Doğuş Derya: “Emekçilerin hakları yok ediliyor, diktatörlük inşa ediliyor!”

Bugün Kıbrıs

Cumhuriyetçi Türk Partisi (CTP) milletvekili Doğuş Derya, sosyal medya hesabından yaptığı paylaşımda, emekçilerin toplu iş sözleşmesi haklarının tehlikede olduğunu belirterek hükümete sert eleştirilerde bulundu. Derya, paylaşımında Toplu İş Sözleşmesi, Grev ve Referandum Yasası’nda yapılması planlanan değişikliklerin, demokratik hakların yok edilmesine yönelik bir adım olduğunu vurguladı.

Derya, yaptığı açıklamada, 2022 yılında imzalanan ve adı “İktisadi-Mali İşbirliği Anlaşması” olan protokolü hatırlatarak şu ifadeleri kullandı:

“O protokolde, ‘Toplu iş sözleşmeleri süre bitiminden sonra otomatik olarak uzamayacak şekilde yeniden düzenlenecek’ gibi ifadeler yer alıyordu. UBP-DP-YDP atanmış hükümeti, emekçilerin toplu sözleşme hakkını Maliye Bakanının keyfine, yürütmenin insafına bırakmak istiyor!”

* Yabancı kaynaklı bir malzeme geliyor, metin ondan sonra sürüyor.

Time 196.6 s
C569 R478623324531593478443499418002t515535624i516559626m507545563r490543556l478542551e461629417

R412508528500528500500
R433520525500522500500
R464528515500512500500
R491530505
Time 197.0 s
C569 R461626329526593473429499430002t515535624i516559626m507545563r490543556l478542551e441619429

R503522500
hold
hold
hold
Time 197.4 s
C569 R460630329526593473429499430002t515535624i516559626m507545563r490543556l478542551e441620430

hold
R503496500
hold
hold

Paylaşımında eklediği yasa tasarısı metni ile birlikte Derya, hükümetin çalışanların haklarını budamaya çalıştığını ve bunun bir diktatörlük inşası anlamına geldiğini belirtti. Şu ifadeleri kullandı:

“Konu meclis sorunu değil, hükümet sorunudur. Konu, hukuk düzeninin ve demokratik hakların yok edilmesidir dediğimizde bunları kast ediyoruz. Farkında mısınız?”

HAKLARA YÖNELİK TEHDİT: TOPLU SÖZLEŞMEYE SINIRLAMALAR
CTP’li vekilin paylaştığı yasa tasarısında, kamuda çalışanlar için toplu iş sözleşmelerinin kapsamının sınırlandırılacağı ve Maliye Bakanının yetkilerine bağlanacağı görülüyor. Tasarıda yer alan düzenlemeler, işverenlerin toplu sözleşmeleri keyfi olarak uygulamama insiyatifine sahip olacağı bir sistemi öneriyor.

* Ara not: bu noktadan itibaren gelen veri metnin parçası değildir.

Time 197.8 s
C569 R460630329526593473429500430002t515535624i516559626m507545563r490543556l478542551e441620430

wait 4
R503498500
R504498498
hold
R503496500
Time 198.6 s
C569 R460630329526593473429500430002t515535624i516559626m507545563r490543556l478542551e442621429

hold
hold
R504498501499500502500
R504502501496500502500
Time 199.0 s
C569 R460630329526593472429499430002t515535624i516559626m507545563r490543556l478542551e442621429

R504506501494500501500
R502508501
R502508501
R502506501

Doğuş Derya, bu düzenlemeyle çalışanların haklarının yürütme organının insafına bırakıldığını belirterek, emekçiler için demokratik hakların budandığı bir düzenin adım adım inşa edilmekte olduğunu savundu.

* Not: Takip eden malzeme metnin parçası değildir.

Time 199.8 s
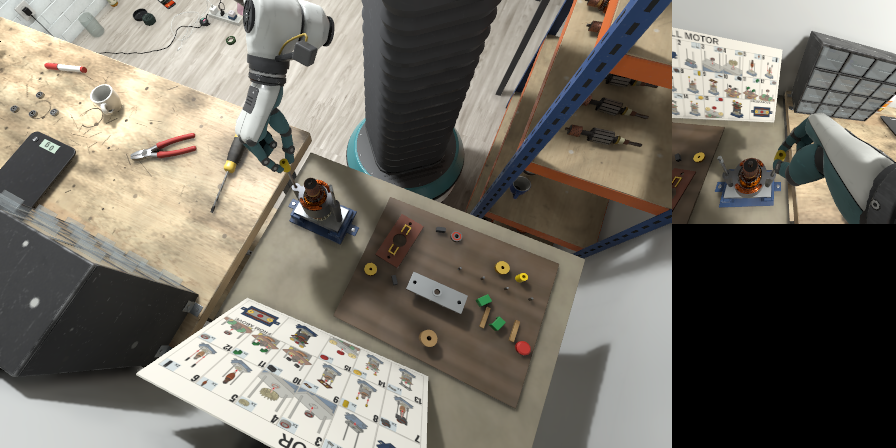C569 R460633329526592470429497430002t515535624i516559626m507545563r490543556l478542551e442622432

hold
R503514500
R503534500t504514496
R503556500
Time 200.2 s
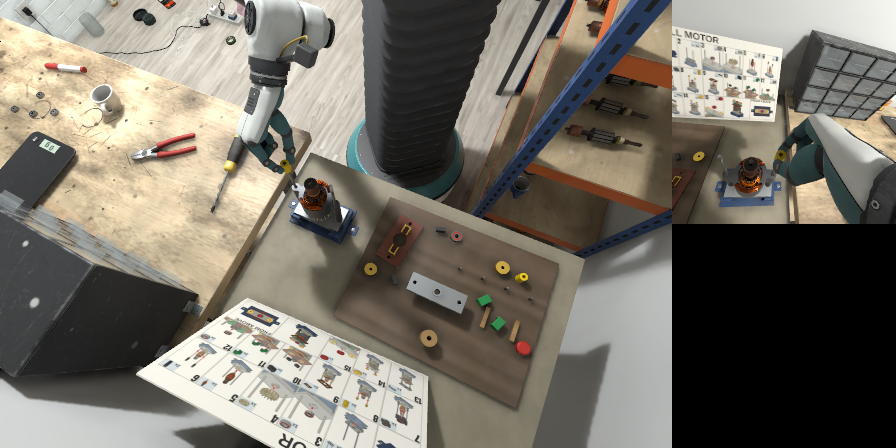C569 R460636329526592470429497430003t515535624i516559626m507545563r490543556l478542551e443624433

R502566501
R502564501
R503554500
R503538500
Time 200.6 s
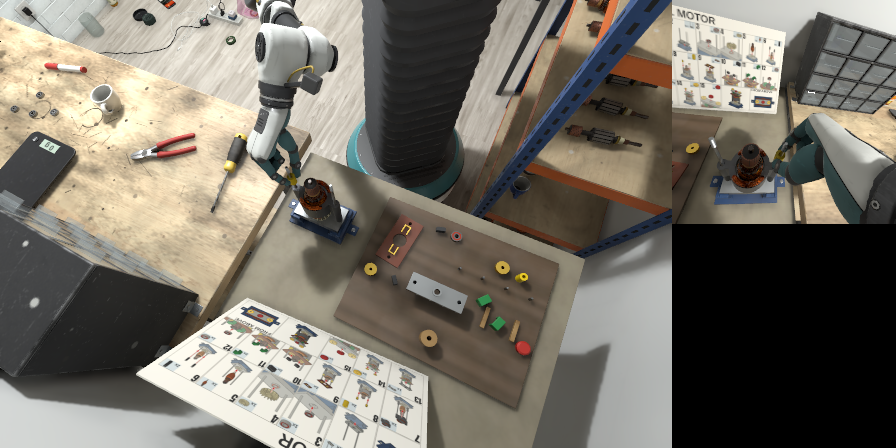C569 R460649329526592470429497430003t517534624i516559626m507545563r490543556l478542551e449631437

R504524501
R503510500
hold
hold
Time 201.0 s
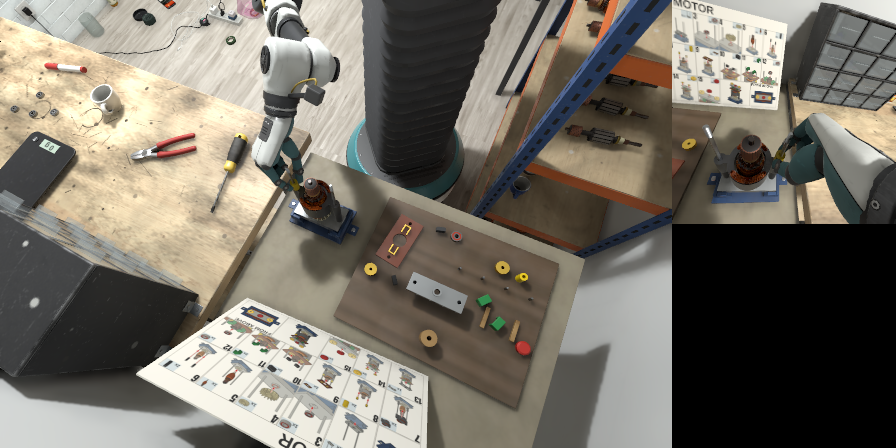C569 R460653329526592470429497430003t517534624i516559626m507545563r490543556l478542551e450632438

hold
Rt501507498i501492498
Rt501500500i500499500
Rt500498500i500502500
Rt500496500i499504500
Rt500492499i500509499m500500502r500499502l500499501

Derya, bu tür girişimlerin yalnızca bir yasa değişikliği değil, sistematik bir hak ihlali olduğunu ifade ederek, toplumu bu süreçlere karşı daha duyarlı olmaya çağırdı. CTP milletvekili, paylaşımını “Hukuk düzeni ve demokratik hakların yok edilmesine seyirci kalamayız” diyerek sonlandırdı.